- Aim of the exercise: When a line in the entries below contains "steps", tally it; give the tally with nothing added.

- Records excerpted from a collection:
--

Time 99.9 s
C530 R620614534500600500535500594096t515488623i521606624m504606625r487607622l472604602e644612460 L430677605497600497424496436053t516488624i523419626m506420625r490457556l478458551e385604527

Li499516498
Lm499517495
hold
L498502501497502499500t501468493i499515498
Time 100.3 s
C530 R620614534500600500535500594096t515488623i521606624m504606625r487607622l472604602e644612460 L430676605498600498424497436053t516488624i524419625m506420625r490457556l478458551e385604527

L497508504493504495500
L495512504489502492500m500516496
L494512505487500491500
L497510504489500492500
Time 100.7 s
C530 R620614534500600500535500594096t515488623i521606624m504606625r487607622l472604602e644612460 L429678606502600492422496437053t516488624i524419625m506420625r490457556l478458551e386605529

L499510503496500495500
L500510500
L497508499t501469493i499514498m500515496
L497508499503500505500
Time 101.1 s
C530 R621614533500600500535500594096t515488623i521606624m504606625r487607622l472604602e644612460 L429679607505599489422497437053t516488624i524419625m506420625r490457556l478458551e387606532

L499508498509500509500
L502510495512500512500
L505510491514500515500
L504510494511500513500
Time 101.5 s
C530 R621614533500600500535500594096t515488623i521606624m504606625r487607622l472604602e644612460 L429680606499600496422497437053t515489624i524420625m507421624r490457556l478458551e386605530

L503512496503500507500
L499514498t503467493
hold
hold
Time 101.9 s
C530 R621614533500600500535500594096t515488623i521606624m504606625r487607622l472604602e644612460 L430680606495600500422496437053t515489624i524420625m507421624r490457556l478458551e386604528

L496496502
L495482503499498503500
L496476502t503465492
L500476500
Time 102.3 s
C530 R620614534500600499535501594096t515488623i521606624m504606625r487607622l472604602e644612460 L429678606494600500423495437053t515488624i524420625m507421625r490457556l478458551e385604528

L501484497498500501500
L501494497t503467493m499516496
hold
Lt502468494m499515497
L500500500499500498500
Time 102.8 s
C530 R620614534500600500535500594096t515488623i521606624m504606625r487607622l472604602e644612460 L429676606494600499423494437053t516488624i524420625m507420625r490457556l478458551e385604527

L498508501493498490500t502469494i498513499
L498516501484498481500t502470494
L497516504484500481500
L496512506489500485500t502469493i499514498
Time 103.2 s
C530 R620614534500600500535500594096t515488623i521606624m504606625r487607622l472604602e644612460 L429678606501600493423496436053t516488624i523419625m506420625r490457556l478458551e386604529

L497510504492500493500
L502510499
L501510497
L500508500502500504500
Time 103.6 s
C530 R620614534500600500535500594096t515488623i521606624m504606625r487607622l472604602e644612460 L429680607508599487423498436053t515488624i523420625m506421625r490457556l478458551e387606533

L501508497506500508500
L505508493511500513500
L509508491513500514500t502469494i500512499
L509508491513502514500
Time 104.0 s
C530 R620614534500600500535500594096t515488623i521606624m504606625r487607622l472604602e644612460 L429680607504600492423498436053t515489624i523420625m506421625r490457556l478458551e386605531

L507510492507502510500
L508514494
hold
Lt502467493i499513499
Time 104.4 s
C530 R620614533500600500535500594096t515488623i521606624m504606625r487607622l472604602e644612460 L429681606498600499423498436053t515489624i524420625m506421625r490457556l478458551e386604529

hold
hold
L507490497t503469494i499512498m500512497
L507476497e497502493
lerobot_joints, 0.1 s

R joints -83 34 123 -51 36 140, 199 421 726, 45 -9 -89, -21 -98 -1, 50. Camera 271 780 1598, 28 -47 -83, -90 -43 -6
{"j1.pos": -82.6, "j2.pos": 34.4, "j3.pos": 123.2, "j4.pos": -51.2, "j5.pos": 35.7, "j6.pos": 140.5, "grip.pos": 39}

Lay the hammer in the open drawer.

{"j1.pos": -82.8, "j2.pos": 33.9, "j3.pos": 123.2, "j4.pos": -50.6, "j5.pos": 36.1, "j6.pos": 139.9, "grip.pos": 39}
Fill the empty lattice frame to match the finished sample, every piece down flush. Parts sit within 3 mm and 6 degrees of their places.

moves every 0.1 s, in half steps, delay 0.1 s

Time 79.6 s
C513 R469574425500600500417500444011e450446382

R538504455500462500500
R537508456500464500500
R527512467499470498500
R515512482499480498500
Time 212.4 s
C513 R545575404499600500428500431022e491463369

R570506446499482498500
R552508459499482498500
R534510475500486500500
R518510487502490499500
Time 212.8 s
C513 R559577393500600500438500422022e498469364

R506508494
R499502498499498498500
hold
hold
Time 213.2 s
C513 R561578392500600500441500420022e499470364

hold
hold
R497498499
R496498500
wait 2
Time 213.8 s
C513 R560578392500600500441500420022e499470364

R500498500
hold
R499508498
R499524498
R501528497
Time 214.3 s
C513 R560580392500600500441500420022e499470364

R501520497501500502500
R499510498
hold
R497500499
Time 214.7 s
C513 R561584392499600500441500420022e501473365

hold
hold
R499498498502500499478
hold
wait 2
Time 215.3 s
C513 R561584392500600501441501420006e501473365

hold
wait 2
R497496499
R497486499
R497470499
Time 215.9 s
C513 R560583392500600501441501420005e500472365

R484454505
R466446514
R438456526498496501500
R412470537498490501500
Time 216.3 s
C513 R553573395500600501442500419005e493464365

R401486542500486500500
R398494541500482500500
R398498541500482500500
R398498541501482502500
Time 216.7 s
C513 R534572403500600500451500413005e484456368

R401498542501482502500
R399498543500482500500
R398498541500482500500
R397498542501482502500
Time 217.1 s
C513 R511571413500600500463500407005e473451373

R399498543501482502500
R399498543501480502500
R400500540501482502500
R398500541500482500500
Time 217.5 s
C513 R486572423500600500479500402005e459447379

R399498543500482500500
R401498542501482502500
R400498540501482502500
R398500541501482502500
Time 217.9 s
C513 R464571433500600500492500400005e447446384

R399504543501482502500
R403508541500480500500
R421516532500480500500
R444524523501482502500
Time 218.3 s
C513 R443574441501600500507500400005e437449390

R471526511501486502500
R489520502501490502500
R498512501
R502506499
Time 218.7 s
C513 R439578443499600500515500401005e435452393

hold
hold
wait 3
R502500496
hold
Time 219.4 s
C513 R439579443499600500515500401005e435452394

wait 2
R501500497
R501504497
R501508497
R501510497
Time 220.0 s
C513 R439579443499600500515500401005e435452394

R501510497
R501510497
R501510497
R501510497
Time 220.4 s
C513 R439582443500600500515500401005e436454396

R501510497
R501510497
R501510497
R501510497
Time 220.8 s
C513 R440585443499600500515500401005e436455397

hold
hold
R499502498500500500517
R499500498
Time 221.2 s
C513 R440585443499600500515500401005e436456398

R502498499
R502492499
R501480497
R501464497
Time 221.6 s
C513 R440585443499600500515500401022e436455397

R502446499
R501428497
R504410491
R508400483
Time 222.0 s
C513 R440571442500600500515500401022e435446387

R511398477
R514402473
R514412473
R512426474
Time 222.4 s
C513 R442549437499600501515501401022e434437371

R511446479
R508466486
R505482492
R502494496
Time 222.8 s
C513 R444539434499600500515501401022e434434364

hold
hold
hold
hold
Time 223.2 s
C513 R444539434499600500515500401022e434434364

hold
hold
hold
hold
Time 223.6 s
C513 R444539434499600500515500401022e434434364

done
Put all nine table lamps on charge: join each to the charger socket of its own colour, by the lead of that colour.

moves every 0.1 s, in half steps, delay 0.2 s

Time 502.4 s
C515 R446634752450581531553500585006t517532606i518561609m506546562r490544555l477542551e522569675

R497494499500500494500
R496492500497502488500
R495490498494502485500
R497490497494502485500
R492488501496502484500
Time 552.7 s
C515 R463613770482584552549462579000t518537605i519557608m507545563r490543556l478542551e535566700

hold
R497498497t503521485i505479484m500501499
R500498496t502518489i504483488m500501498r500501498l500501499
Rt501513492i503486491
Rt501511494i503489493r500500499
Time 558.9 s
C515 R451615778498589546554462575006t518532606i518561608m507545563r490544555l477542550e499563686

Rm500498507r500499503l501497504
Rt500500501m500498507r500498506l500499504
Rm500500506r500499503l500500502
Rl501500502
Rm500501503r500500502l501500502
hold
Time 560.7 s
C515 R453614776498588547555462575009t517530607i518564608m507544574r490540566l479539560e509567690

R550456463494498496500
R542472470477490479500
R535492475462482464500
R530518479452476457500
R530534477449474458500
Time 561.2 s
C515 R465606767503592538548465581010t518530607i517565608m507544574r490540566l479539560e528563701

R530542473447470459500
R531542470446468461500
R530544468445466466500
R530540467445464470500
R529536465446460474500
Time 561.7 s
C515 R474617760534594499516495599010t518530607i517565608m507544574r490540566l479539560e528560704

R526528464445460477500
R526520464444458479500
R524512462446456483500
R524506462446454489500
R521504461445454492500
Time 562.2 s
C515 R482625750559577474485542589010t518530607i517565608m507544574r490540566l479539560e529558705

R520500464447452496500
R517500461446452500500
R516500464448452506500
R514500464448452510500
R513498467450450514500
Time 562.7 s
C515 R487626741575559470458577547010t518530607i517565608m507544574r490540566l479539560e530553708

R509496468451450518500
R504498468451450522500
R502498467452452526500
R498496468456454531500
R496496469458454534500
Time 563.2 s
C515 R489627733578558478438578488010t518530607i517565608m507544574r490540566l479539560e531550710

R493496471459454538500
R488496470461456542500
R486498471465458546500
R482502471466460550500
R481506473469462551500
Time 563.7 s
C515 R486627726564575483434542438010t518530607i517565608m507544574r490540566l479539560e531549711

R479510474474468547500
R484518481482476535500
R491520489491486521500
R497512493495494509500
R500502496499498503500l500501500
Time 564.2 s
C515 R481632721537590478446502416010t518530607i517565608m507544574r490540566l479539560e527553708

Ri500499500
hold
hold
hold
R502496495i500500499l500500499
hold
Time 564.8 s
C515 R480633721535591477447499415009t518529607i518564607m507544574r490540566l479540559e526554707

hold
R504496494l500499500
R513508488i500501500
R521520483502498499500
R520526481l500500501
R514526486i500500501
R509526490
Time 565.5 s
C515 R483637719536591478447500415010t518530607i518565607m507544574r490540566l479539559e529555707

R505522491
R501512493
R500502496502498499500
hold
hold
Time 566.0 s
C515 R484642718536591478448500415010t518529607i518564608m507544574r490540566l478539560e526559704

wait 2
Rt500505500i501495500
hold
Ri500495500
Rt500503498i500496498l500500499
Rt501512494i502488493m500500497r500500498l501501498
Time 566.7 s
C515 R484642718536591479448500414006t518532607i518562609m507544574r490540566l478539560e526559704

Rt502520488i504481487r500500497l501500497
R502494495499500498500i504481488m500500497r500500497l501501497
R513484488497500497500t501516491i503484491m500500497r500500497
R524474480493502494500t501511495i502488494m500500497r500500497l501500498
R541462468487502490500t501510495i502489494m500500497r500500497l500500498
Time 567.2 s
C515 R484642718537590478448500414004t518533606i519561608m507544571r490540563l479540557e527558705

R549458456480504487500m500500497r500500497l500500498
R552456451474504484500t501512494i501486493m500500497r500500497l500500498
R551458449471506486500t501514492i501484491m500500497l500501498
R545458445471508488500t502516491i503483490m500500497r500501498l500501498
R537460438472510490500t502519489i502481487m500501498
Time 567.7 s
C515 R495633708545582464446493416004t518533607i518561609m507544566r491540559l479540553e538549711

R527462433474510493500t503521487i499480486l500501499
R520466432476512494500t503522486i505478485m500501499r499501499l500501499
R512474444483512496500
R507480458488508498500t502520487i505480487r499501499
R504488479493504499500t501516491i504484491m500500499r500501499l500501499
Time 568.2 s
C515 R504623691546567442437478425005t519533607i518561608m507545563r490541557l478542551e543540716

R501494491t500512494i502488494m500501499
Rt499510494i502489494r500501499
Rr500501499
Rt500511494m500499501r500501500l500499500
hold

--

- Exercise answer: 2